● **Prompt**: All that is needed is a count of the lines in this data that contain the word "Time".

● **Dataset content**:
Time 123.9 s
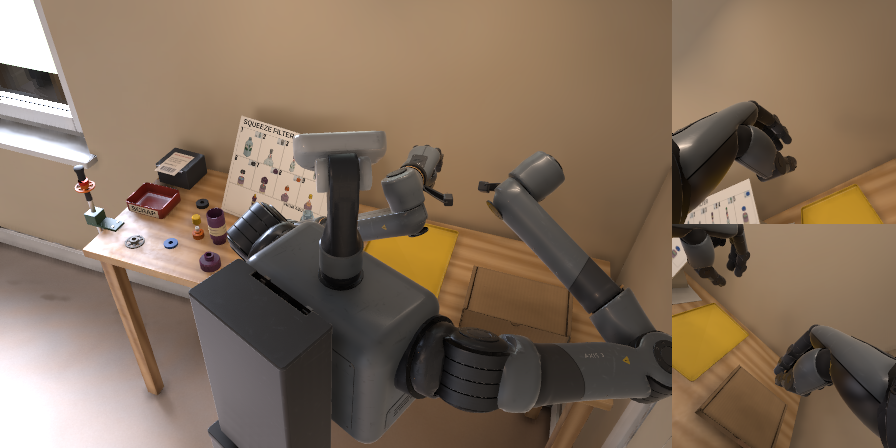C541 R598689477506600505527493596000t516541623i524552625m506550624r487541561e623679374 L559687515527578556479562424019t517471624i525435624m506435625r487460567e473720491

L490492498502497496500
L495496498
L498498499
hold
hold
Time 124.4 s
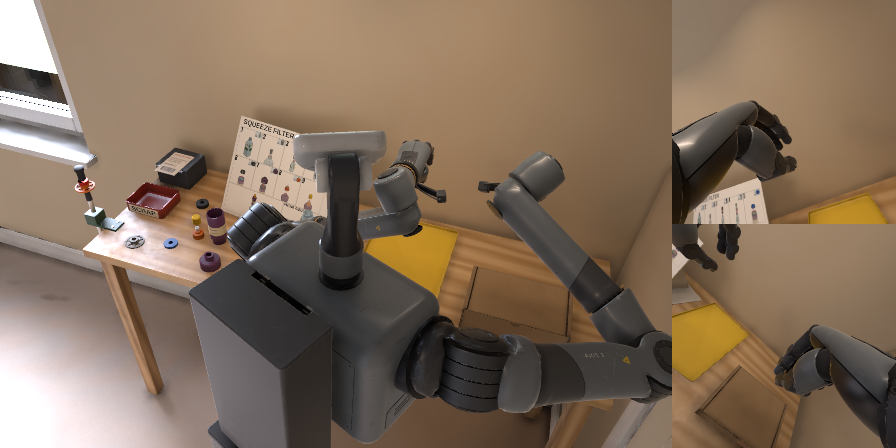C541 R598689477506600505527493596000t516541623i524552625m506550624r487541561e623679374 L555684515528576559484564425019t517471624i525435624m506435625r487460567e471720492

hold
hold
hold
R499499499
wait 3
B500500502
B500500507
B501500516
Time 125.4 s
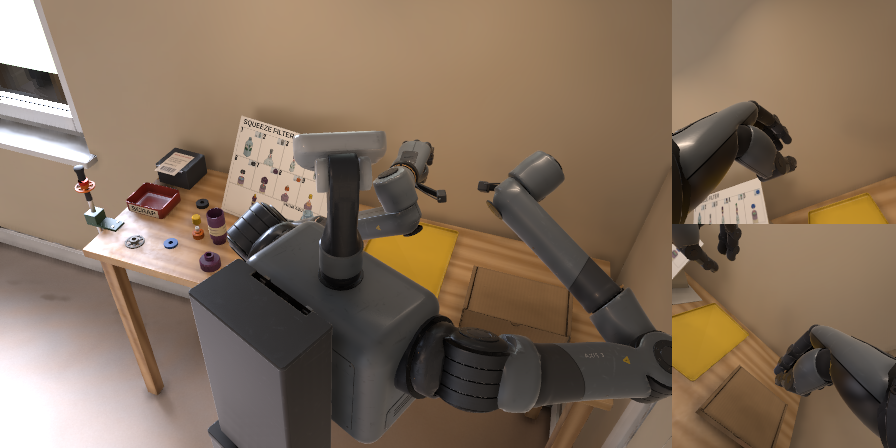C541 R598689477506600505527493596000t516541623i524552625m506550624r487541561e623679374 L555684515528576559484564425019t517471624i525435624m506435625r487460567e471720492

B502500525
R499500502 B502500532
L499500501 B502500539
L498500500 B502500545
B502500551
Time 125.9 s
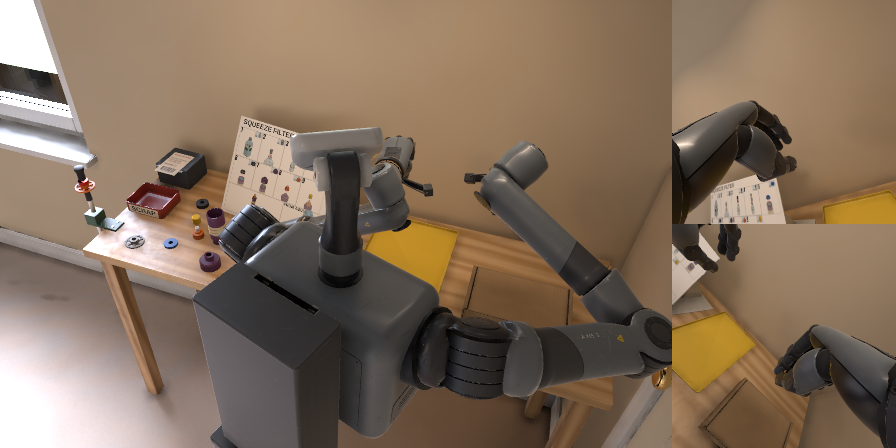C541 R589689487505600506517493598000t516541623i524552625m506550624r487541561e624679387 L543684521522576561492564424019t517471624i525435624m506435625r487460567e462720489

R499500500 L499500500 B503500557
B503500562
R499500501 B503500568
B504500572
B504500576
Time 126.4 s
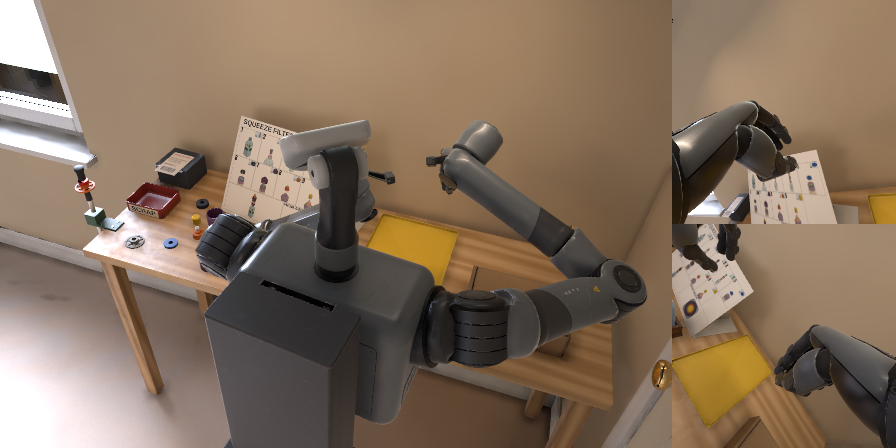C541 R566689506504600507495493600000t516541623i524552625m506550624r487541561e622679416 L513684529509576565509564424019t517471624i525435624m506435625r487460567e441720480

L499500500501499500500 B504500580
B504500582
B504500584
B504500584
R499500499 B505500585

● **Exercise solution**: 5